MrsJeanLuc · 19/10/2025 07:39

LittleMissNumber · 19/10/2025 07:10

"but some men are just really crap at birthdays"

To me this is making excuses. Anyone can make the effort to not be crap, there is nothing about a man that gives him a reason to be crap with birthdays.

Stating a fact is not the same thing as making excuses.

And the point is that there are more productive options available to the op than sulking or sucking it up.

DingDongJingle · 19/10/2025 07:41

MrsJeanLuc · 19/10/2025 07:39

Stating a fact is not the same thing as making excuses.

And the point is that there are more productive options available to the op than sulking or sucking it up.

But surely ’some women are just really crap at birthdays’ is fact too?

BallerinaRadio · 19/10/2025 07:41

It seems like you were just setting yourself up for disappointment here. You say you sent him a link but not far away was it from your birthday? Did you mention it to him in the weeks/days leading up to it?

It sounds like you knew there was a chance he would forget but rather than nudge him you would rather let him forget and put yourself through this.

RubyFlax · 19/10/2025 07:42

Sorry OP that’s really crap. Especially if you sent him some ideas of things you’d like to help him out.

I wouldn’t sulk about it or leave him in the dog house but I would make a short clear statement about it & move on. “I’ve been feeling a bit upset, so wanted to let you know how I’m feeling. As you know I always put a lot of thought & effort in to everyone’s birthdays, & I appreciate not everyone wants to do the same as I do, but I was actually really hurt that it seems you forgot my big birthday. I know life is busy & we all have stuff to focus on, but to me these things are important, & it made me feel really unappreciated & like I’m not thought of. It’s happened now, & we can just move on but I wanted you to know that I was upset by it & in future it would mean a lot to me if you remembered & made a bit of fuss. It’s really not asking a lot”

Next year I’d plan a lovely day with a close friend or group of friends, a meal out or similar. Fuck him.
People really do make excuses for shit men. There is no excuse. We all carry around a device in our pocket/bag which holds a calendar & can send us reminders of important events. Use it.

CarlaLemarchant · 19/10/2025 07:47

Hotdoughnut · 19/10/2025 07:03

I always struggle with these threads. I can't get past how a big birthday didn't come up in conversation in the weeks (or even months!) leading up? I literally can't understand how it's been forgotten. I'm so sorry for you.

Same.
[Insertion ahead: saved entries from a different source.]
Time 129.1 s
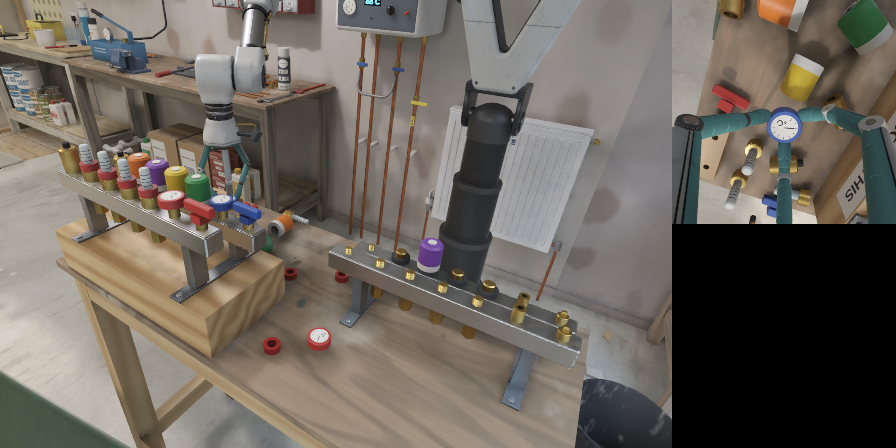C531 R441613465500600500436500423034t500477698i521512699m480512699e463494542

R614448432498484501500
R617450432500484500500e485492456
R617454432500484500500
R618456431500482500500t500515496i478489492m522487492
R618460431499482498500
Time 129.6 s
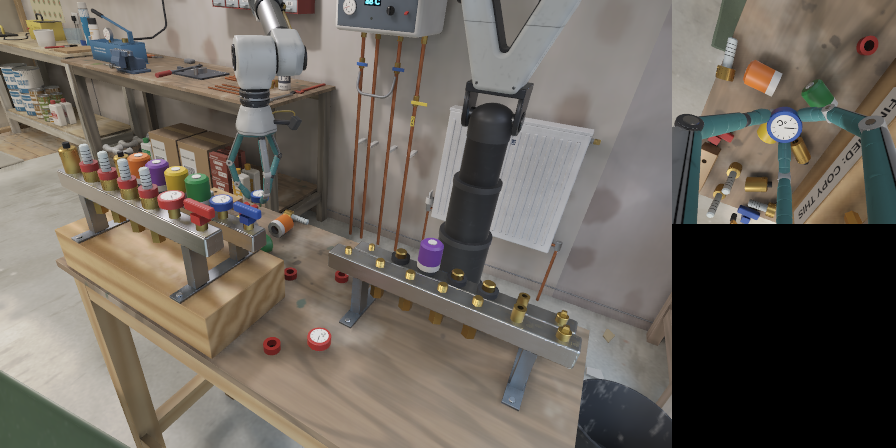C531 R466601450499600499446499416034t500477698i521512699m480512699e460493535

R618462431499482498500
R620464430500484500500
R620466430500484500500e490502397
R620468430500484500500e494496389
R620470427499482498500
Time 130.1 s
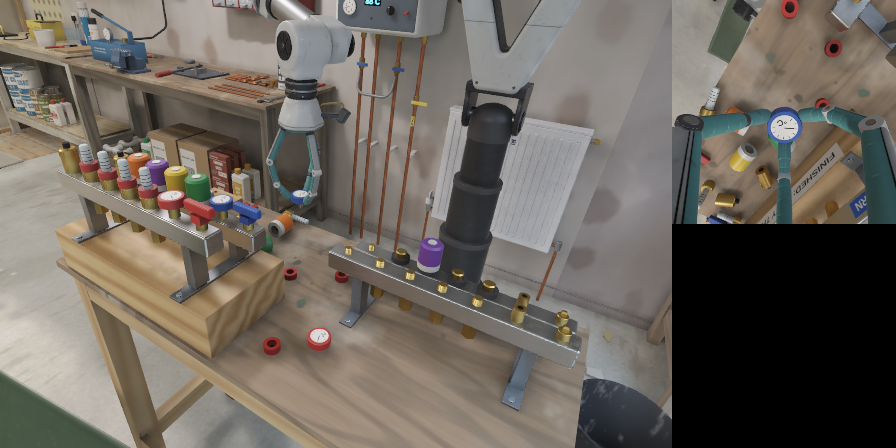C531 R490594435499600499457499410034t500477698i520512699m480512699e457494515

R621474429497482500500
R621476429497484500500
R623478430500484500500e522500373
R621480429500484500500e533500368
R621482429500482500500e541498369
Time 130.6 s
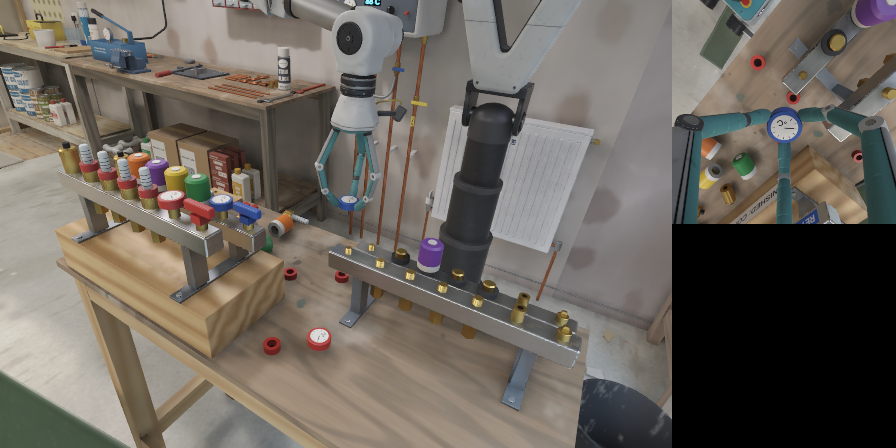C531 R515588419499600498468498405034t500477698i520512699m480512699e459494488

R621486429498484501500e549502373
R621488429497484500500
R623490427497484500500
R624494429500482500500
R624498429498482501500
DH wasn’t a birthday person but I am and I’ve got him on board over the years. Even the non big birthdays go on the calendar, ideas are shared around gifts, discussions are made around which restaurant to go to or how we’d like to spend the day and there’s normally a plan formed. Annual leave may be booked if necessary.
I can’t imagine a world in which we didn’t discuss a big birthday and how we would be spending the day. There would be no situation in which it would creep up and one of us would be confused.
Sometimes, I think people like to test their partners and it doesn’t end well.

LlynTegid · 19/10/2025 07:49

Reasonable to expect your DH to remember your birthday, unreasonable to fall for the nonsense and excuse to spend money that are so-called big birthdays.
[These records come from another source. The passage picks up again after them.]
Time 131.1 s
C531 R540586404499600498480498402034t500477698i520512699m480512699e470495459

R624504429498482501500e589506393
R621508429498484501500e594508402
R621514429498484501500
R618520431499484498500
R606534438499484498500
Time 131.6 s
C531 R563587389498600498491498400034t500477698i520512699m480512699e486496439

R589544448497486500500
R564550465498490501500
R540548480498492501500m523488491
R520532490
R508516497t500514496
Barney16 · 19/10/2025 07:49

He's thoughtless. If you know he's crap at birthdays and they matter to you, he should know that's he's crap at birthdays and it's important and he should plan accordingly. He should put a reminder in his phone,stick a post it on his lap top, whatever he needs to not be crap. He should also know that failing is unacceptable. Tell him clearly how you feel. It's his responsibility to get it right.